Истинная же причина была очевидна; и Винсент в конце концов признал ее. «Сейчас, будучи болен, я пытаюсь создать нечто утешительное для себя», – писал он. Десятью годами раньше, в Боринаже – когда Тео прислал ему «Полевые работы», – Винсент выбрался из тьмы, вдохновленный идеей братской солидарности в «стране картин». И теперь спасти его могла лишь мечта о воссоединении с братом. Бесконечные переработки Милле служили лишь наиболее очевидным выражением его стремления приблизиться к этой мечте. В поисках утешения Винсент возвращался к текстам Хендрика Консианса, бельгийского писателя, любимого обоими братьями, чьи истории о жизни на пустоши ободряли художника. Винсент даже подумывал переехать на год на ферму – «пожить с простыми людьми». Как и в Нюэнене, его снова влекла «подлинно мужественная» жизнь, вести которую можно было только в деревне.

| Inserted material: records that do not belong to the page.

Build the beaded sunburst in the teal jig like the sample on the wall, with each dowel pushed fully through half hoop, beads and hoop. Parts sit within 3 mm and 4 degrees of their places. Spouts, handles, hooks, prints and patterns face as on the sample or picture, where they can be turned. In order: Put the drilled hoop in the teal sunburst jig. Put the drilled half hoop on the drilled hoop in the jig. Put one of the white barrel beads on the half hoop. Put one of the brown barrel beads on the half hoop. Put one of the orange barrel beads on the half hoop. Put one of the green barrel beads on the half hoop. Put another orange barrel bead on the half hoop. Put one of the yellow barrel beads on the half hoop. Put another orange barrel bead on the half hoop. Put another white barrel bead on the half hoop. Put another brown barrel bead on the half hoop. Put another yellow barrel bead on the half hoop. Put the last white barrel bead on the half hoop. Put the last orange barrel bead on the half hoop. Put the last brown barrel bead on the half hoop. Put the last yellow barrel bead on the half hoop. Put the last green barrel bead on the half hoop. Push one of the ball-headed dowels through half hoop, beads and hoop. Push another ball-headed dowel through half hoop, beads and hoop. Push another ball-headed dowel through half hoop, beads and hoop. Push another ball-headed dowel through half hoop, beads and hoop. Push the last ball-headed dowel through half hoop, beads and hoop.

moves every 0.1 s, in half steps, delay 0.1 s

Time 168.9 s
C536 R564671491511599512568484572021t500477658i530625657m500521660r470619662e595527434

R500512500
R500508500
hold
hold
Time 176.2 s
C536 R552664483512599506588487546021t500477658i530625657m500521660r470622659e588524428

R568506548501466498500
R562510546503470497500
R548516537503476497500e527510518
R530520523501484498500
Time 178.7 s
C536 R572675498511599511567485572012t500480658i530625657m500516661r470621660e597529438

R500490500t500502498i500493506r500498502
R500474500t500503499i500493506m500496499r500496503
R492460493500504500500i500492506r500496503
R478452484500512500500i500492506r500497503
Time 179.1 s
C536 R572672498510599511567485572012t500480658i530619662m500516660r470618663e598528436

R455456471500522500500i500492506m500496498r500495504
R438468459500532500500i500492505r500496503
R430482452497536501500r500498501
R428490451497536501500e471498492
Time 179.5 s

Тео приветствовал возвращение брата к крестьянским фантазиям как знак выздоровления и поощрял их, рассказывая о благородных шахтерах и грузчиках другого бельгийца, художника Константина Менье, о новой картине Гогена «La Belle Angèle» («Прекрасная Анжела»), изображенная на которой крестьянская женщина выглядит «точно молодая телочка, но при этом так свежа», о картинах «здоровых, как ржаной хлеб». В сознании Винсента эти рассказы, переплетаясь, породили волнующий и привлекательный образ. Отныне его жизнь должна была стать зеркальным отражением жизни брата: чистый сердцем крестьянин и городской эстет («деревянные башмаки» против «начищенных до блеска ботинок» Тео); художник и торговец; монах и женатый человек; творец и бизнесмен. День за днем Винсент трудился на мистических пустошах памяти над образами, «пахнущими землей», подобно крестьянам Милле; он решил жить той самой деревенской жизнью, которой (Винсент был убежден в этом) так жаждал Тео среди парижского шума. Винсент воображал, что будет жить за обоих – за себя и за брата, в реальности воплощая стремление к простоте и правде и в искусстве, и в мыслях, что всегда было свойственно им обоим, – Йоханна никогда не смогла бы присоединиться на равных к их союзу. «Ах, милый брат, – писал он, – далеко не всякий может почувствовать или даже просто увидеть это».
Десятью годами ранее возвращению из черной страны в воображении Винсента сопутствовали фантазии в духе барбизонцев и воспоминания о братском союзе, возникшем по пути в Рейсвейк. В лечебнице Сен-Поль выбраться из тьмы ему помог новый образ творческого братства – союза более совершенного, чем любой брак. К середине сентября Винсент, по его собственным заверениям, «чувствовал себя отлично» и «ел как лошадь». Едва переступив порог мастерской, он не менее жадно набрасывался на холст: у дверей лечебницы одна за другой появлялись все новые и новые картины, выставленные для просушки. Материалы заканчивались стремительно, и Винсент настойчиво атаковал брата просьбами прислать ему новые. В ответ он ящиками отправлял в Париж новые работы, демонстрируя, что к нему вернулась сила. Постепенно он стал выбираться из мастерской на улицу, своей кистью документируя каждый этап: вот, то ли в конце сентября, то ли в начале октября, он решился выйти в сад лечебницы – об этом свидетельствовали несколько картин, изображавших деревья в больничном саду; вот он добрел до огороженного поля под окном; вот – где-то в начале октября – впервые за долгое время вышел за больничные стены. «Я проникся атмосферой этих небольших гор и садов», – торжественно напишет он в конце ноября Эмилю Бернару.
Осень как раз вступила в свои права. «У нас стоят великолепные осенние дни, которыми я и пользуюсь». С ненасытностью моряка, отпущенного на берег после долгого плавания, он не жалел красок, чтобы перенести на холст изобилие цвета. Он написал пару тополей у дороги в виде двух языков пламени, выстреливающих в фиолетовое небо. Написал маленькое тутовое дерево в виде оранжево-красной головы Медузы, чьи ветви-волосы кольцами разметались по поверхности холста. Винсент испробовал себя в каждой манере из тех, которыми увлекался в прошлом: от тонкой, просвечивающей живописи парижского периода до скульптурного импасто в духе Монтичелли; от мозаики импрессионистских мазков до обширных плоскостей цвета, как на японской гравюре. Легчайшими мазками, едва обозначая тон, он изображал облетающую листву, щедро обмакнув кисть в густую краску, рельефно выписывал паутину оголенных ветвей. Все прошлые увлечения нашли свое отражение и в палитре: сложный цвет и спокойная гармония Нюэнена, пастельные миражи острова Гранд-Жатт, резкая желтизна и бездонная синь Арля.